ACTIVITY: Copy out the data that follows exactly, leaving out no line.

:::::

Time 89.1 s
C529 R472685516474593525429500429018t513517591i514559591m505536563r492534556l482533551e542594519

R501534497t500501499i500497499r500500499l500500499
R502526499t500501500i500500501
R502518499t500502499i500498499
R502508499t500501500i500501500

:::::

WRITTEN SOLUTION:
Time 89.1 s
C529 R472685516474593525429500429018t513517591i514559591m505536563r492534556l482533551e542594519

R501534497t500501499i500497499r500500499l500500499
R502526499t500501500i500500501
R502518499t500502499i500498499
R502508499t500501500i500501500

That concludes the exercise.